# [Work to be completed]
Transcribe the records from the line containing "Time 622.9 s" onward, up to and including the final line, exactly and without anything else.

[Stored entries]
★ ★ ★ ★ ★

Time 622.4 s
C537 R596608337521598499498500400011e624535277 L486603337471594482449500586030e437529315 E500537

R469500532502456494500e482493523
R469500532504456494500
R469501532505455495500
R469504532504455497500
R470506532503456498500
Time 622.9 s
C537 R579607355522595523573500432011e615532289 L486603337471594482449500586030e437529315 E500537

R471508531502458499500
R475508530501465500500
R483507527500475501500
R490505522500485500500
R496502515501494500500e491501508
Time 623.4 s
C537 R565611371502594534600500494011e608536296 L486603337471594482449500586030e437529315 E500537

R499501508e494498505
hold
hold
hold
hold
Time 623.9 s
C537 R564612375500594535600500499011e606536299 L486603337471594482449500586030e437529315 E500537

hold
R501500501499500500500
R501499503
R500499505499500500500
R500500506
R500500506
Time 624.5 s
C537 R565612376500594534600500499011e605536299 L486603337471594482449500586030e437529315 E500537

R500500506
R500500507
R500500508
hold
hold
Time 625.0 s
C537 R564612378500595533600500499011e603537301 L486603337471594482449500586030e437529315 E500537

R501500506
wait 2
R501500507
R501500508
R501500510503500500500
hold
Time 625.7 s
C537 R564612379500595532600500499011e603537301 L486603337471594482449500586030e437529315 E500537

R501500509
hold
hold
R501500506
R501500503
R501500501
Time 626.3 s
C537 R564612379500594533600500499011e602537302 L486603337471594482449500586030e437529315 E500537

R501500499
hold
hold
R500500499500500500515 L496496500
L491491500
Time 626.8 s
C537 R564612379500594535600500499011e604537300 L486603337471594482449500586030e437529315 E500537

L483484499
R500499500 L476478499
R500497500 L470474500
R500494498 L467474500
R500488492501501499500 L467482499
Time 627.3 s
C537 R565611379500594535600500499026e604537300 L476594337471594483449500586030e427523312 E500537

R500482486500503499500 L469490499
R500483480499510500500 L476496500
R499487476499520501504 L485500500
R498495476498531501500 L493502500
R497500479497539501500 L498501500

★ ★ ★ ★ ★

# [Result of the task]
Time 622.9 s
C537 R579607355522595523573500432011e615532289 L486603337471594482449500586030e437529315 E500537

R471508531502458499500
R475508530501465500500
R483507527500475501500
R490505522500485500500
R496502515501494500500e491501508
Time 623.4 s
C537 R565611371502594534600500494011e608536296 L486603337471594482449500586030e437529315 E500537

R499501508e494498505
hold
hold
hold
hold
Time 623.9 s
C537 R564612375500594535600500499011e606536299 L486603337471594482449500586030e437529315 E500537

hold
R501500501499500500500
R501499503
R500499505499500500500
R500500506
R500500506
Time 624.5 s
C537 R565612376500594534600500499011e605536299 L486603337471594482449500586030e437529315 E500537

R500500506
R500500507
R500500508
hold
hold
Time 625.0 s
C537 R564612378500595533600500499011e603537301 L486603337471594482449500586030e437529315 E500537

R501500506
wait 2
R501500507
R501500508
R501500510503500500500
hold
Time 625.7 s
C537 R564612379500595532600500499011e603537301 L486603337471594482449500586030e437529315 E500537

R501500509
hold
hold
R501500506
R501500503
R501500501
Time 626.3 s
C537 R564612379500594533600500499011e602537302 L486603337471594482449500586030e437529315 E500537

R501500499
hold
hold
R500500499500500500515 L496496500
L491491500
Time 626.8 s
C537 R564612379500594535600500499011e604537300 L486603337471594482449500586030e437529315 E500537

L483484499
R500499500 L476478499
R500497500 L470474500
R500494498 L467474500
R500488492501501499500 L467482499
Time 627.3 s
C537 R565611379500594535600500499026e604537300 L476594337471594483449500586030e427523312 E500537

R500482486500503499500 L469490499
R500483480499510500500 L476496500
R499487476499520501504 L485500500
R498495476498531501500 L493502500
R497500479497539501500 L498501500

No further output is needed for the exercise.